Re: encoding affects ICU regex character classification - Mailing list pgsql-hackers

From Tom Lane
Subject Re: encoding affects ICU regex character classification
Date
Msg-id 360857.1701302164@sss.pgh.pa.us
Whole thread Raw
In response to encoding affects ICU regex character classification  (Jeff Davis <pgsql@j-davis.com>)
Responses Re: encoding affects ICU regex character classification
List pgsql-hackers
Jeff Davis <pgsql@j-davis.com> writes:
> The problem seems to be confusion between pg_wchar and a unicode code
> point in pg_wc_isalpha() and related functions.

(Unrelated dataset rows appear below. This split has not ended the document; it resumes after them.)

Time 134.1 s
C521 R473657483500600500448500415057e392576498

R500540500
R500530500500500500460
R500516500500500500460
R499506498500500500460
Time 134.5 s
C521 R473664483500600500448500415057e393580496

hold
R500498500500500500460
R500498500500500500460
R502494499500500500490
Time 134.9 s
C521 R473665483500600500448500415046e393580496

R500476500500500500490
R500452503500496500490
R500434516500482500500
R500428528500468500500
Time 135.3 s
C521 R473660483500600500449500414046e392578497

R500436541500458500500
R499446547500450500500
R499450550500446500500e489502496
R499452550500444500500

Yeah, that's an ancient sore spot: we don't really know what the
representation of wchar is.  We assume it's Unicode code points
for UTF8 locales, but libc isn't required to do that AFAIK.  See
comment block starting about line 20 in regc_pg_locale.c.

I doubt that ICU has much to do with this directly.

We'd have to find an alternate source of knowledge to replace the
<wctype.h> functions if we wanted to fix it fully ... can ICU do that?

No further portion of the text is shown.